Tuesday, March 10th, 2020

How do you power a steam train at Pickering without UK coal?

The search is on to find a more reliable source of fuel for the North Yorkshire Moors Railway.

Like most heritage lines it needs coal to power the steam trains.

Thirsk and Malton’s MP, Kevin Hollinrake, says he is working with ministers to plan ahead for when UK production ceases as a consequence of the coming ban on coal in homes and power stations.

NYMR General Manager Chris Price explains that Imported coal is more expensive and could cost them an extra £900k per year.

He also argues that transporting the fuel to the UK is hardly environmentally friendly.

Kevin Hollinrake said

“The North Yorkshire Moors Railway is a hugely popular tourist attraction, starting in Pickering and making its way to Whitby though the most stunning of scenery.

It is estimated that it generates £40 million indirectly into the local economy and is part of a tourist industry which employs 4,000 people and 22,000 volunteers.

We certainly do not want to lose it but I am very concerned that heritage rail will not be able to guarantee an affordable supply of fuel in the years ahead before environmentally friendly alternatives have been properly developed and produced at scale.”

 

The MP says he has met with Defra minister Rebecca Pow MP, Tourism minister Nigel Huddleston MP, All-Party Parliamentary Group on Heritage Rail Chair Rt Hon Liz Saville Roberts MP together with representatives from the Heritage Rail Association (HRA) and the NYMR in Parliament to discuss the uneconomical reality of relying on imported coal in the short term if domestic production ends.

 

Coal NYMR Hollinrake Meeting

 

Imported coal is more expensive and could cost NYMR alone an extra £900k per annum which would place a huge financial burden on the railway and would be unsustainable for smaller heritage lines.

Heritage rail companies such as NYMR recognise concerns over coal pollution and are already working with other agencies such as the Northern Forest Initiative on Carbon Capture projects, and some railways are looking at innovative research and development schemes to power historic trains in the future.

The industry wants to move away from fossil fuels into bio-coal or a hydrogen powered solution.

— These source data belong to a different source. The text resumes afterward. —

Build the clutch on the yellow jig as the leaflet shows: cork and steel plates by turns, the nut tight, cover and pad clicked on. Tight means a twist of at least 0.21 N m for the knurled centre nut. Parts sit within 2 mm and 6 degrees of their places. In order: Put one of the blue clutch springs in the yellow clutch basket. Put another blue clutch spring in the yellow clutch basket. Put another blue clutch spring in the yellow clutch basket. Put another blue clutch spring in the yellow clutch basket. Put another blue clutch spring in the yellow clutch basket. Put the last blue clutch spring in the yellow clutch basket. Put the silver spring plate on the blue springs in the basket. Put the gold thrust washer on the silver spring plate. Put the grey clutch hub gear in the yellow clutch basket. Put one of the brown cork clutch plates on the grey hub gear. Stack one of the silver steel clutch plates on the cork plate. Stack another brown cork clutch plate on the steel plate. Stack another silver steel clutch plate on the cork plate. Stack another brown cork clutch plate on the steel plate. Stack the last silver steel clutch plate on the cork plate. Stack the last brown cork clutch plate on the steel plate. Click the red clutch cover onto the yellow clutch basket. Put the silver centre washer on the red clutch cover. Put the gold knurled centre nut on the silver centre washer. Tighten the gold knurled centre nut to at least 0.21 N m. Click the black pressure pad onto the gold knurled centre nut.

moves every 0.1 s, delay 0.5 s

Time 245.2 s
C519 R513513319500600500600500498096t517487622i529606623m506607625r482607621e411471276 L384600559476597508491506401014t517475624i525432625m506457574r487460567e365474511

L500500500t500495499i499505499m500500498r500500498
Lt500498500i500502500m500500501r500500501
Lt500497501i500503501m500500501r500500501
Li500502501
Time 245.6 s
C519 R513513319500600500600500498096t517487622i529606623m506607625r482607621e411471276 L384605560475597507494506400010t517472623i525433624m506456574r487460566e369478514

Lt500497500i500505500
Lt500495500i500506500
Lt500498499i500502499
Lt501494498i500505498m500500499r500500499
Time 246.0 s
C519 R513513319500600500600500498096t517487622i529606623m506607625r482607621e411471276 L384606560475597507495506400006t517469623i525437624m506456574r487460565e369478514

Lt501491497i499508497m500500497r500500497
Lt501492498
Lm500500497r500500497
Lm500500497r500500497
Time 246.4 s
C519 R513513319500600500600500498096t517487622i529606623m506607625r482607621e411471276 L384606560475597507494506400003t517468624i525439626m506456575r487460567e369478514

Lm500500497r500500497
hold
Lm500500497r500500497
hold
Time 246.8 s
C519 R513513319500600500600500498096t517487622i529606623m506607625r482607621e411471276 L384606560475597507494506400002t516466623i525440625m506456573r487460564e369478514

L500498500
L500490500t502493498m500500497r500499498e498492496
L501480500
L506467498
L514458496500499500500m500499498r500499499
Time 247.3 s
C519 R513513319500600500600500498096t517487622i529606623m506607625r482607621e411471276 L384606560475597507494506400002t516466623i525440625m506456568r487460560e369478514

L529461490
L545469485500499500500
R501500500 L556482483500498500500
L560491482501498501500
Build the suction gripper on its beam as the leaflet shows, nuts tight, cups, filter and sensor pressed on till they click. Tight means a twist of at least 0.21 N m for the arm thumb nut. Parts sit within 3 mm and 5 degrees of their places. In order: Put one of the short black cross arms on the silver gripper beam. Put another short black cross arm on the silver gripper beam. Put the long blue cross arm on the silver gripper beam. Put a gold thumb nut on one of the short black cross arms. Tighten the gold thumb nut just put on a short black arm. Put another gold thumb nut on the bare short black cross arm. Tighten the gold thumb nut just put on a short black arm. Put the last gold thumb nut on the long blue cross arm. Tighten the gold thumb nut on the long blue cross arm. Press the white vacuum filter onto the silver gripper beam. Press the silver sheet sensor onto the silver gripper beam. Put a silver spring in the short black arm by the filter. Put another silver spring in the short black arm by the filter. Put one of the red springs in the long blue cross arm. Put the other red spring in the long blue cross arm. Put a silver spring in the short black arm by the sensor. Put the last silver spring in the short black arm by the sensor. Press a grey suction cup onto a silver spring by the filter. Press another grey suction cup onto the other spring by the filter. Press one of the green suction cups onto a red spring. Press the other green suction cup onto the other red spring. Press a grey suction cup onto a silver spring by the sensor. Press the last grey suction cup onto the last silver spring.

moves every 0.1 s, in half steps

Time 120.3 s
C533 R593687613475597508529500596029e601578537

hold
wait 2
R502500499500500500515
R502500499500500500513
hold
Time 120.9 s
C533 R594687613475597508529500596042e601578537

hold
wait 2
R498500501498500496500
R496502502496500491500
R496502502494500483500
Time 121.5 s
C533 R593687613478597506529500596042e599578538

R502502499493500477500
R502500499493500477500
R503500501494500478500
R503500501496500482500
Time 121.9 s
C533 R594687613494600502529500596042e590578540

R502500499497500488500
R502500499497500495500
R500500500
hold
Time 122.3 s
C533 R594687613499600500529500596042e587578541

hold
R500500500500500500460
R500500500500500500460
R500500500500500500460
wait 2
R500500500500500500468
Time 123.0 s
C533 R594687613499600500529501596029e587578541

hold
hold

However, these alternatives cannot yet power the trains to sufficient speeds and are too expensive to be a viable option at the moment.

The MPs considered a proposal to provide support with the initial cost of importing coal, which is expected to be about £2-3 million, to establish necessary power supply lines to import bituminous (lumped) coal.

The Ministry of Housing, Communities and Local Government is also considering planning permissions to extend the life of or to create new coal mines allowing the UK to produce its own coal specifically for heritage railways as well as for heavy industries (steel and cement) rather than importing from Russia and therefore avoiding the environmental impact that this would entail.

Steve Oates, Chief Executive of the Heritage Railway Association, said he was very encouraged

“Having stressed the economic, PR and social value of heritage railways to the UK’s visitor economy and to numerous local rural economies it is reassuring to know that the Government has no desire to see the end of heritage steam.

Kevin Hollinrake said he will take this up with BEIS and Local Government ministers but he remains open to new ideas that can help heritage rail flourish in the years ahead whilst they continue working on developing environmentally friendly alternatives.